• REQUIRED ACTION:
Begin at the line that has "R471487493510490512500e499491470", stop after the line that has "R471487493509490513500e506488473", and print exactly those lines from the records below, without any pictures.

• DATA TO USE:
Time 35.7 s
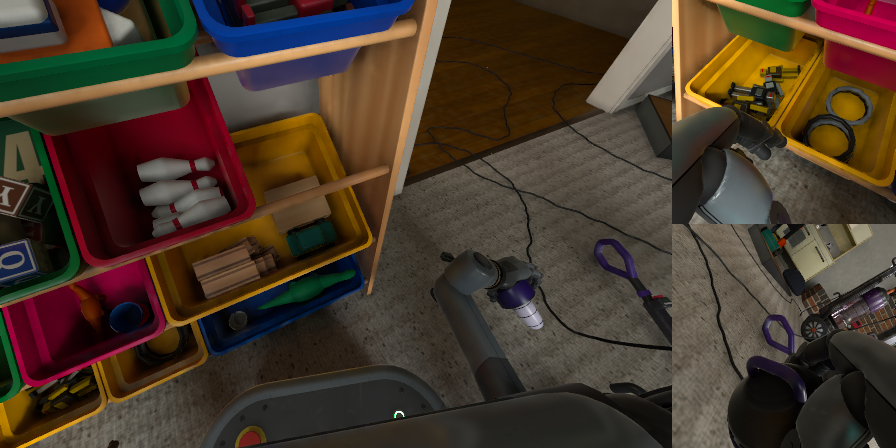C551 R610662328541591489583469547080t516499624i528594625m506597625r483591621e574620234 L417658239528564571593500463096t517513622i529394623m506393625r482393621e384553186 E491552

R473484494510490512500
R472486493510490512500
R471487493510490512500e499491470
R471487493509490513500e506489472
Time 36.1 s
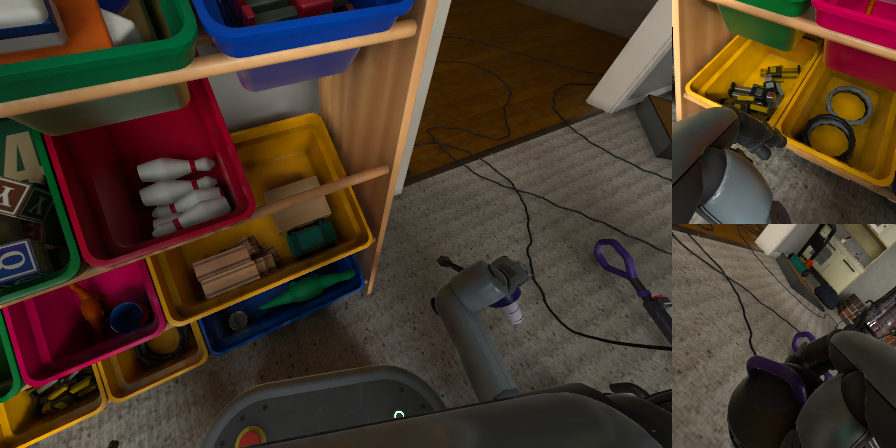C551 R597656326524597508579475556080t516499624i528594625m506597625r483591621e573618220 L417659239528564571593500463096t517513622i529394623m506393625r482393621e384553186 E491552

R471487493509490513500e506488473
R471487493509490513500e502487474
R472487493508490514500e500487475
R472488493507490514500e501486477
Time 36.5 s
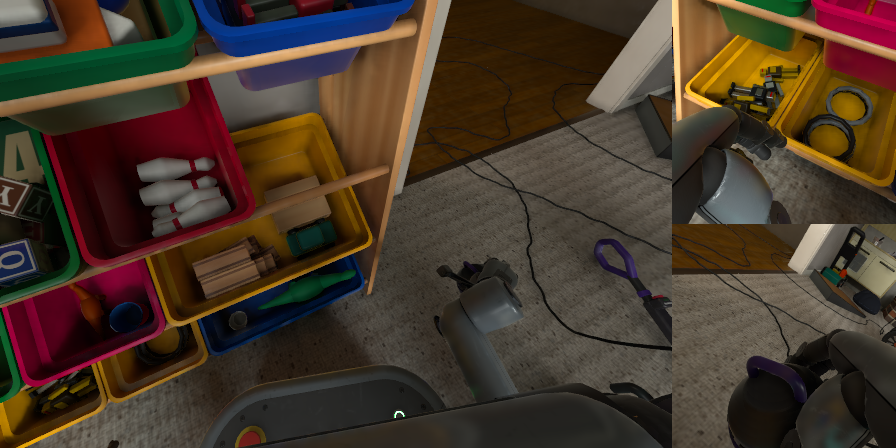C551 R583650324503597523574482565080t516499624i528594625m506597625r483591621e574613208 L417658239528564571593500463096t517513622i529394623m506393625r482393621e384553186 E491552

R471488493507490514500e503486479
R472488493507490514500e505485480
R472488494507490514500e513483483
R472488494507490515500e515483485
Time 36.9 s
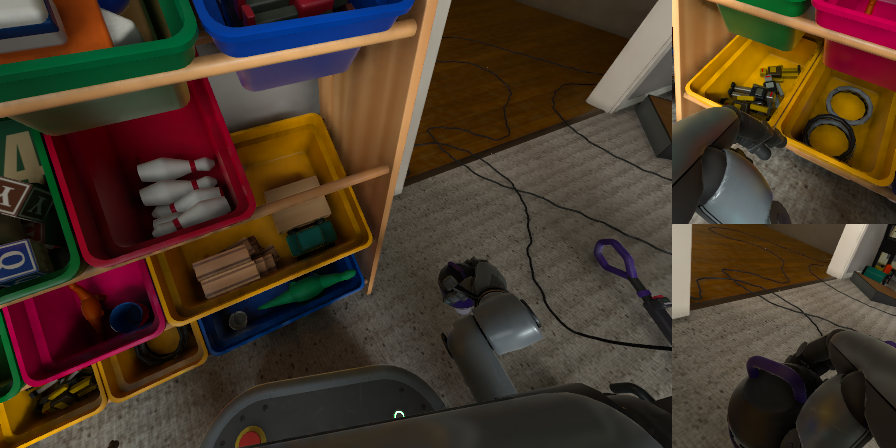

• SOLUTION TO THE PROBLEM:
R471487493510490512500e499491470
R471487493509490513500e506489472
Time 36.1 s
C551 R597656326524597508579475556080t516499624i528594625m506597625r483591621e573618220 L417659239528564571593500463096t517513622i529394623m506393625r482393621e384553186 E491552

R471487493509490513500e506488473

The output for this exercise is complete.